What is the political impact of prison privatization? Does prison privatization introduce a new political interest group into the criminal justice sphere? Do private prison firms have an incentive to push for increased incarceration and do they have the power to succeed? How similar, or different, are the political goals and strategies of private prison firms from other groups interested in the operation of prisons, such as corrections officer unions?

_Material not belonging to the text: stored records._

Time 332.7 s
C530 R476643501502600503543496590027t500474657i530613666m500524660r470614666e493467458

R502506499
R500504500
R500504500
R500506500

I argue that the structure of firms sets them apart from other interest groups. The benefits of growth flow to all shareholders in a firm, and all shareholders have a stake in the increasing profitability of the firm they own. This aligns the concerns of shareholders and reduces conflict. In contrast, other groups often have constituents and stakeholders with conflicting interests. Labor unions, another politically influential type of interest group, have a fraught relationship with growth. If a labor union grows in size, many of the benefits flow not to the incumbent union members, but rather to new union members. I argue that this distinction between firms and labor unions should manifest in different political strategies where firms are more likely to adopt pro- active political strategies aimed at increasing market share and profit, whereas labor unions will adopt defensive political strategies aimed at safeguarding the position of their current members. This implies that private prison firms have much more to gain from increased incarceration than do corrections officer unions. I compare the political activities of private prison firms and corrections officer unions and show that private prison firms do appear to value increased incarceration more than corrections officer unions. Drawing on a time series cross-sectional model, I show that privatization appears to drive increased incarceration in states within the United States. These results are robust to a variety of model specifications. These results are not driven by political shifts, crime rates, or cost savings.
This dissertation also describes the results of a series of interviews with state legislators and lobbyists. Across states, these subject matter experts believe private prison firms are more politically proactive, more politically sophisticated, and more supportive of increased incarceration than are corrections officer unions.